O chefe do governo afirmou que o alargamento da medida relativamente aos montantes em dívida e à data limite de celebração dos contratos "resultou dos contributos que o executivo acolheu, enquanto o pacote esteve em discussão pública", até ao passado dia 13.
"O apoio máximo será de 720 euros anuais, ou seja, 60 euros opor mês", revelou o chefe do governo. Destina-se a famílias com rendimentos até ao sexto escalão de IRS (38 632), indicou o primeiro-ministro, não conseguindo adiantar quantos agregados poderão beneficiar da bonificação, porque "vai depender da taxa de esforço" dos mutuários.
"A operacionalização será feita pelas instituições financeiras que farão o cálculo da bonificação que será creditada na conta dos contribuintes, o processo será automático", explicou o ministro das Finanças, Fernando Medina.
"É uma medida que vigorará até ao final do ano, podendo ser renovada se até lá não se verificar uma normalização das taxas de juro", sinalizou António Costa.
O primeiro-ministro esclareceu que o sexto escalão de IRS "refere-se ao que está atualmente em vigor em 2023", isto é, até rendimentos anuais de 38 632 euros.
A bonificação dos juros aplica-se sempre que tenha havido um aumento das taxas de juro variáveis (Euribor) superior a 3% relativamente ao valor do indexante à data da celebração do contrato. António Costa explicou que o apoio irá aplicar-se ao diferencial "entre o valor da taxa de juro contratualizado e o aumento de 3%".
"Este apoio variará consoante os rendimento", precisou António Costa. Assim, rendimentos até ao quarto escalão do IRS" (até 20 700) terão um apoio de 75%. Famílias no quinto (entre 20 700 e 26 355 euros) e no sexto escalão (entre 26 355 e 38 632 euros) poderão beneficiar de uma bonificação de 50% dos juros.
O primeiro-ministro deu alguns exemplo do montante dos apoios em causa. No caso "de uma família até ao terceiro escalão [entre 11 284 a 15 992 euros anuais] que tenha contratualizado uma taxa de 0,25% e que agora esteja nos 3,7% poderá beneficiar de uma bonificação de 61 euros por mês".

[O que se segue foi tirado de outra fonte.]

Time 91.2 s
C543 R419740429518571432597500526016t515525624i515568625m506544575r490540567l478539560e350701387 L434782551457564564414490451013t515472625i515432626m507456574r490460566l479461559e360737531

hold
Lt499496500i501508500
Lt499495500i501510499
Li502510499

"Uma família do sexto escalão que tenha contratado a taxa zero e que agora esteja em a 4,5%, o apoio será 88 de euros mensais", detalhou António Costa.

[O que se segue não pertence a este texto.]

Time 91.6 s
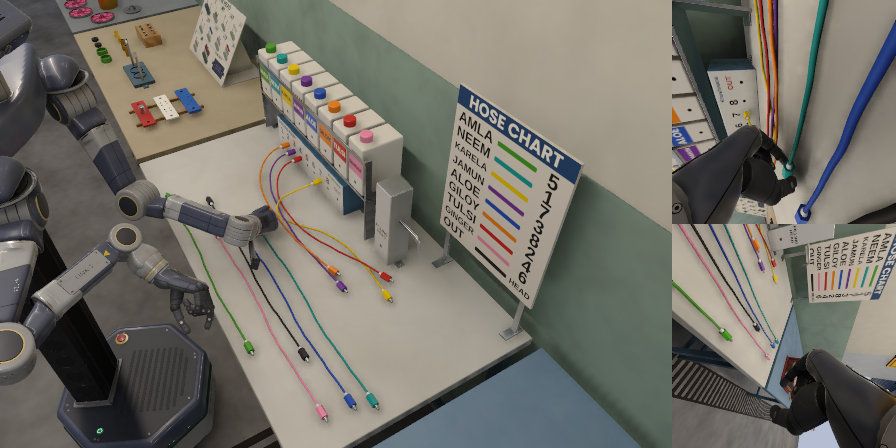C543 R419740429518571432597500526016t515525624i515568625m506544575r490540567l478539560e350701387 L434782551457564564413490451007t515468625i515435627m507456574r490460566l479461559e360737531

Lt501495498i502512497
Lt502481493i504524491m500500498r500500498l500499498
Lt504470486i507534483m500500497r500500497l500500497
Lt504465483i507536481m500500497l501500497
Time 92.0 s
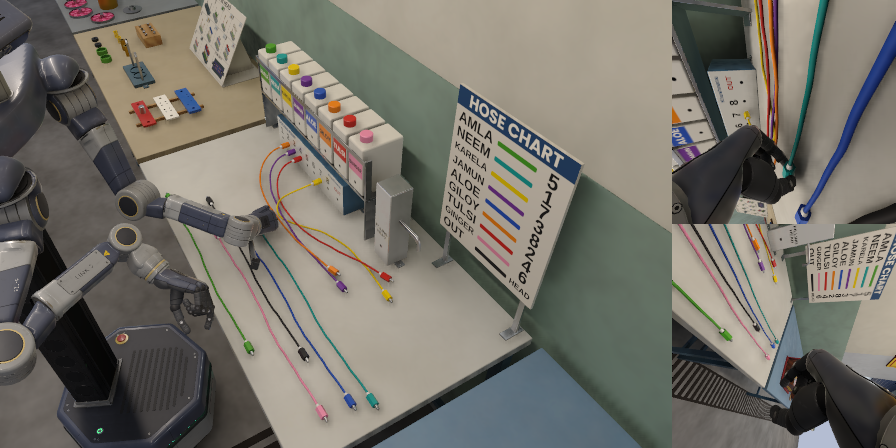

Mantém-se contudo uma condição de acesso, que já constava no pacote submetido a consulta pública: famílias que tenham poupanças superiores a 29 786 euros vão ficar excluídas do apoio à bonificação dos juros, mesmo que cumpram os critérios de acesso, como a taxa de esforço ou o valor ainda em dívida do crédito à habitação.
"Essa condição existe, porque quem tem património tem acesso à amortização do seu empréstimo", justificou António Costa.
O texto colocado em consulta pública dita que "não são elegíveis os mutuários que sejam titulares de património mobiliário, que inclua, nomeadamente, depósitos, instrumentos financeiros, seguros de capitalização, planos poupança reforma (PPR) ou certificados de aforro ou tesouro, com valor total superior a 62 vezes o Indexante de Apoios Sociais (IAS)". Uma vez que o atual valor do IAS é de 480,43 euros, o limite fixado é de 29 786,66 euros.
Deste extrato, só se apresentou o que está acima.